The scammer knows that it’s only a numbers game, and it was mathematically inescapable that he’d be left with 250 names on his mailing list out of the original 4,000. If the “lucky” remnant of 250 had been aware of the whole scheme, they’d understand what happened — well, most of them would. Some will probably insist that the scammer had a magic method. Hey — for half of them he actually would be correct yet again. Their faith would be unshakable.
That’s an everyday example of the Survivors’ Fallacy. Those who find themselves at the lucky end of a string of events tend to imagine that their circumstances aren’t due to mere statistics. They think that destiny somehow ordained their good fortune.
We aren’t the first to describe this phenomenon. Wikipedia has an entry for survivorship bias. They say:
Survivorship bias is the logical error of concentrating on the people or things that “survived” some process and inadvertently overlooking those that didn’t because of their lack of visibility. …
Survivorship bias can lead to overly optimistic beliefs because failures are ignored … . It can also lead to the false belief that the successes in a group have some special property, rather than being just lucky.
We see this in the world of business. For every successful product, there are, perhaps, hundreds of others that competed with it but have failed in the marketplace. Yet critics of free enterprise point only at the survivors, imagining that their success is the result of a rigged game. (Sometimes the game is rigged, but ideally that seldom occurs; and when it does, it doesn’t survive for long.)
Another example of this fallacy is often seen whenever someone is the lone survivor of a disaster, like a plane crash. It’s not at all unusual for the survivor to say that “Someone upstairs was looking out for me.” The only difficult thing to understand is why the relatives of those who didn’t survive don’t strangle the arrogant survivor.
In creationism, the belief that a successful group has a special property — being the result of a pre-existing design caused by divine planning — is especially prominent.
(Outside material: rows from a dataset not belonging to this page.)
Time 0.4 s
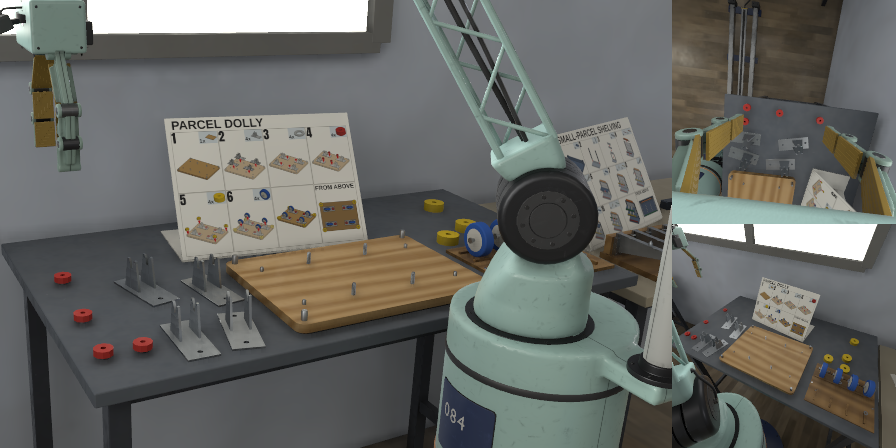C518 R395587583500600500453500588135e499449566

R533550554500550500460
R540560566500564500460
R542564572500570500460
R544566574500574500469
That belief has been thoroughly debunked, but creationists don’t seem to care.
In Origin of Species, Chapter 3 – Struggle for Existence, Darwin says:
Owing to this struggle for life, any variation, however slight and from whatever cause proceeding, if it be in any degree profitable to an individual of any species, in its infinitely complex relations to other organic beings and to external nature, will tend to the preservation of that individual, and will generally be inherited by its offspring. The offspring, also, will thus have a better chance of surviving, for, of the many individuals of any species which are periodically born, but a small number can survive. I have called this principle, by which each slight variation, if useful, is preserved, by the term of Natural Selection, in order to mark its relation to man’s power of selection.
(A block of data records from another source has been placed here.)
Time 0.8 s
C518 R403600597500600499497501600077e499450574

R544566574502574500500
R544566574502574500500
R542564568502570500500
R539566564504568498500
We behold the face of nature bright with gladness, we often see superabundance of food; we do not see, or we forget, that the birds which are idly singing round us mostly live on insects or seeds, and are thus constantly destroying life; or we forget how largely these songsters, or their eggs, or their nestlings are destroyed by birds and beasts of prey … .
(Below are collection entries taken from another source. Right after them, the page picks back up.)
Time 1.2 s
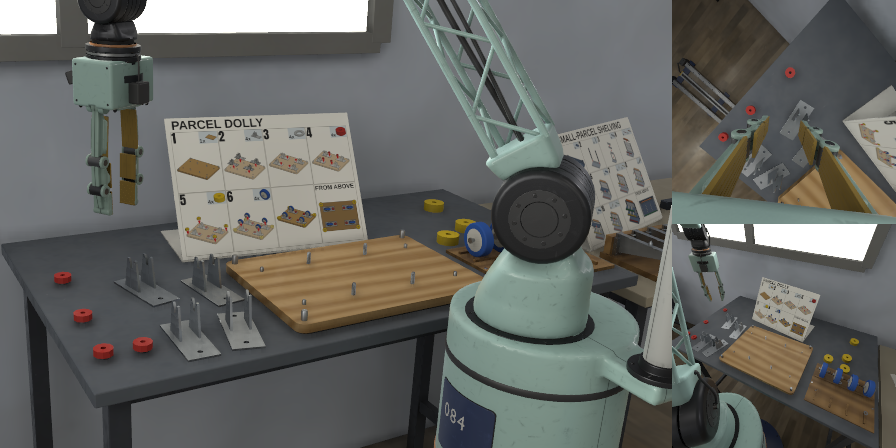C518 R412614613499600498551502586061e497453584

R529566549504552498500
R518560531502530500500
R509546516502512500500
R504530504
A struggle for existence inevitably follows from the high rate at which all organic beings tend to increase. Every being, which during its natural lifetime produces several eggs or seeds, must suffer destruction during some period of its life, and during some season or occasional year, otherwise, on the principle of geometrical increase, its numbers would quickly become so inordinately great that no country could support the product. … It is the doctrine of Malthus applied with manifold force to the whole animal and vegetable kingdoms … .
So there you are, dear reader. Darwin’s description of life is far more accurate than the warm and cozy feeling that we were supernaturally chosen to be here, but the latter view certainly feels better. It’s up to you — and we’ll understand if you prefer the comforting belief that your existence was ordained by Providence. But if that’s your choice, you may one day learn that reality doesn’t exhibit any sympathy, and the universe may behave contrary to your wishes.